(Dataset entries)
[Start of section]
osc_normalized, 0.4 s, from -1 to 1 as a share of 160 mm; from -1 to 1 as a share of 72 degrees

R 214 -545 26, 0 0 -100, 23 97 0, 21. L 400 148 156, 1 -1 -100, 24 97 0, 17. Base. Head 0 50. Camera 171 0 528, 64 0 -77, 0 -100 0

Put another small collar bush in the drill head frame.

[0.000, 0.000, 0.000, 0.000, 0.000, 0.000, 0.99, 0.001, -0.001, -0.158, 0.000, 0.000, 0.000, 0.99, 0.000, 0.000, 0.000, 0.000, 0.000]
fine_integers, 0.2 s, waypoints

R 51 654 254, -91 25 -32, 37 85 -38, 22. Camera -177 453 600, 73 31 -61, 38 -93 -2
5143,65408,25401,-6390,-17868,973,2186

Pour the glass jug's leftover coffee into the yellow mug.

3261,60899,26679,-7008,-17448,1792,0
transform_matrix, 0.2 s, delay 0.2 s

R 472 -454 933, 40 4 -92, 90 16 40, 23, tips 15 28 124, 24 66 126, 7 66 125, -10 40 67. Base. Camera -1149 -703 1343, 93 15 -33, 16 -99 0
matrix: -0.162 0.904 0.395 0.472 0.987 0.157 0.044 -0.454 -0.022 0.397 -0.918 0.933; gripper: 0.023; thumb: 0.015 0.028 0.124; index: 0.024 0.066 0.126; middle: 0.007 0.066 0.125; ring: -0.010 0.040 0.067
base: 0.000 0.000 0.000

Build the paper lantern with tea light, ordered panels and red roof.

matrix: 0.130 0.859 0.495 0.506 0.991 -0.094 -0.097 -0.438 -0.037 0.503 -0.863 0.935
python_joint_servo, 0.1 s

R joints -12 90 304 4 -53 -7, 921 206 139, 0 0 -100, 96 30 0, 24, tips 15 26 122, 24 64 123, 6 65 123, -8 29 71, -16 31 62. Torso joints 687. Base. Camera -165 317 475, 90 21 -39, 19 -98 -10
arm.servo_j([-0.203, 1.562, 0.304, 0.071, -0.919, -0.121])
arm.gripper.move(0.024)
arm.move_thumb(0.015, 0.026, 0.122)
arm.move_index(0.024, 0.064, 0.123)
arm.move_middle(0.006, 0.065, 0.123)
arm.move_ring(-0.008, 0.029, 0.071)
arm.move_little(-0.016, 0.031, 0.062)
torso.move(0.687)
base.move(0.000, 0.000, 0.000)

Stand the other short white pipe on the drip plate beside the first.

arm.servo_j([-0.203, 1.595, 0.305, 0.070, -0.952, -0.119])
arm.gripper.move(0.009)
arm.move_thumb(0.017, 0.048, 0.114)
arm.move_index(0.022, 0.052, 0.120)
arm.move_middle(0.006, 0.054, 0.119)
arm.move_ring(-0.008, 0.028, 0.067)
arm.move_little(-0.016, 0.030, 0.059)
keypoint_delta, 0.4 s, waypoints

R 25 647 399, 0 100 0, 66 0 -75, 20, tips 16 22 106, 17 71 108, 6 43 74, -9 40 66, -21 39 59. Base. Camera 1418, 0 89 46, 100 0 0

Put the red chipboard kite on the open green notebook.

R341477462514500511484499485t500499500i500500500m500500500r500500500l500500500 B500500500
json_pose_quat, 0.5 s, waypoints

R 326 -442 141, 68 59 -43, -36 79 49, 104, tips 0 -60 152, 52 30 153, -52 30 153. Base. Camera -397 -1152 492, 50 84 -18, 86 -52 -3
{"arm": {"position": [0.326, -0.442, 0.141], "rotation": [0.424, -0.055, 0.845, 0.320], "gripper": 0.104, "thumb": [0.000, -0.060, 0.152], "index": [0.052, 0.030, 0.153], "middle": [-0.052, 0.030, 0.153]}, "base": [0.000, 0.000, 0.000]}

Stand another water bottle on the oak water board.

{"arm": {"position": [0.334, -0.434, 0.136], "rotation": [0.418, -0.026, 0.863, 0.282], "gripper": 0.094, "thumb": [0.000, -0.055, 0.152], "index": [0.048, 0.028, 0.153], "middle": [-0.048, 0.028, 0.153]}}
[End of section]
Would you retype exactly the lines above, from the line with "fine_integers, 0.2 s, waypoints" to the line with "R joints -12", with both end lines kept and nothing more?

fine_integers, 0.2 s, waypoints

R 51 654 254, -91 25 -32, 37 85 -38, 22. Camera -177 453 600, 73 31 -61, 38 -93 -2
5143,65408,25401,-6390,-17868,973,2186

Pour the glass jug's leftover coffee into the yellow mug.

3261,60899,26679,-7008,-17448,1792,0
transform_matrix, 0.2 s, delay 0.2 s

R 472 -454 933, 40 4 -92, 90 16 40, 23, tips 15 28 124, 24 66 126, 7 66 125, -10 40 67. Base. Camera -1149 -703 1343, 93 15 -33, 16 -99 0
matrix: -0.162 0.904 0.395 0.472 0.987 0.157 0.044 -0.454 -0.022 0.397 -0.918 0.933; gripper: 0.023; thumb: 0.015 0.028 0.124; index: 0.024 0.066 0.126; middle: 0.007 0.066 0.125; ring: -0.010 0.040 0.067
base: 0.000 0.000 0.000

Build the paper lantern with tea light, ordered panels and red roof.

matrix: 0.130 0.859 0.495 0.506 0.991 -0.094 -0.097 -0.438 -0.037 0.503 -0.863 0.935
python_joint_servo, 0.1 s

R joints -12 90 304 4 -53 -7, 921 206 139, 0 0 -100, 96 30 0, 24, tips 15 26 122, 24 64 123, 6 65 123, -8 29 71, -16 31 62. Torso joints 687. Base. Camera -165 317 475, 90 21 -39, 19 -98 -10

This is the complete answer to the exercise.